Saturday 11 July 2015

genesis or æolian dust

The always intriguing Æon magazine invites us to imagine an ecosystem that’s parallel to our own familiarly flourishing one but possibly quite independent—not quite like the writhing, invisible world of microscopic beings that Anton van Leeuwenhoek saw for the first time in the 1670s as this discovery did not have immediately recognisable and world-shattering consequences, since these animalcules seemed to have less to do with the majesty of man than anything imaginable—and along side the life that we know in such a radically different and unorthodox way so as to be completely alien in organisation and expression.

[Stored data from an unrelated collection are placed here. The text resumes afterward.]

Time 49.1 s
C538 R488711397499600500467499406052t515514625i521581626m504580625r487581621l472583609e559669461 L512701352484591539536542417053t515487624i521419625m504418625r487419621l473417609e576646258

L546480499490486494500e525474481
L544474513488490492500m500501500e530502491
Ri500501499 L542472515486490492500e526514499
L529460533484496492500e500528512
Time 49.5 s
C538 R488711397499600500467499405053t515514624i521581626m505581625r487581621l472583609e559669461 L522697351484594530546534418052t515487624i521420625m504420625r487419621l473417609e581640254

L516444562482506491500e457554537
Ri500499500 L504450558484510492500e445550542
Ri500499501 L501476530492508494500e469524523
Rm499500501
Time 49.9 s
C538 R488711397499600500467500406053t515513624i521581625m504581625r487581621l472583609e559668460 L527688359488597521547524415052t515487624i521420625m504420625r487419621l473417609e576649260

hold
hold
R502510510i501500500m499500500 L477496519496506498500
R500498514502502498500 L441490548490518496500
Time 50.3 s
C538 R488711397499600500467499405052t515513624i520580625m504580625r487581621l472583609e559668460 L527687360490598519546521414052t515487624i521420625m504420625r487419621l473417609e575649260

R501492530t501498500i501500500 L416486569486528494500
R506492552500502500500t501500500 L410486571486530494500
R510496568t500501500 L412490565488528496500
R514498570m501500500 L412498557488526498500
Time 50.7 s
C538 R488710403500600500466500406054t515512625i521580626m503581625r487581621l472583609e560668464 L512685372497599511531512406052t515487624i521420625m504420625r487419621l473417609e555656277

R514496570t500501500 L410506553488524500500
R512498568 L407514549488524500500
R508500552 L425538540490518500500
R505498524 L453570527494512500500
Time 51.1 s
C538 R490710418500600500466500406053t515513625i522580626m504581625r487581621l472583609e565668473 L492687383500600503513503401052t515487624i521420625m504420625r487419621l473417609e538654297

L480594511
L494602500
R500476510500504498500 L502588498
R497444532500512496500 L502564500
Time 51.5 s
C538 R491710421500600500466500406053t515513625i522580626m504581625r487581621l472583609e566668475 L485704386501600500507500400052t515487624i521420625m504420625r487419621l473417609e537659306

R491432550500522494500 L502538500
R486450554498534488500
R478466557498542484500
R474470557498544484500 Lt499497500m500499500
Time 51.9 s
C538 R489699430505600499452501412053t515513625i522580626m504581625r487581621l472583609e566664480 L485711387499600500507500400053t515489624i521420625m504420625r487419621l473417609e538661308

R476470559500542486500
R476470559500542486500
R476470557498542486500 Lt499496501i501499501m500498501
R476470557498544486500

I think there are good indicators that our prejudice is slowly succumbing to surprise and serendipity—the resourcefulness of biology, as the search continues for extra-terrestrial intelligence and we find niches of creeping and reproducing beings in the most unexpected of places, but for all these positive developments, we still could fail if our criteria for thriving only cleaves to what we know and expect. Of course it would be more exciting and apparent to be confronted with the mute artefacts of an otherworldly civilisation or megafauna lopping across far-away plains—rather than enigmatic crystals, sludge, erosion, curious matter circling the drain, or creatures perpetuated by human belief in numerology or patent medicines and are happy hitchhikers. One concrete example given of a seemingly biogenic phenomena (that may have originated in a genesis before the one that’s our creation narrative or afterwards, like viruses, plasmids and preons that seem to prey on our weaknesses) is in the patina called desert varnish, debated since before the time of Darwin whether vegetable or mineral, of a sheen that forms on the surface of rocks, that’s extremely hydrophobic and contains elements not native to the local environment. The varnish, however, is inchoate, endemic to deserts around the world, from Africa to the Antarctic, and is even that verdigris that was scrapped away by our ancestors to produce the most ancient and enduring petroglyphs as signs that we were here too.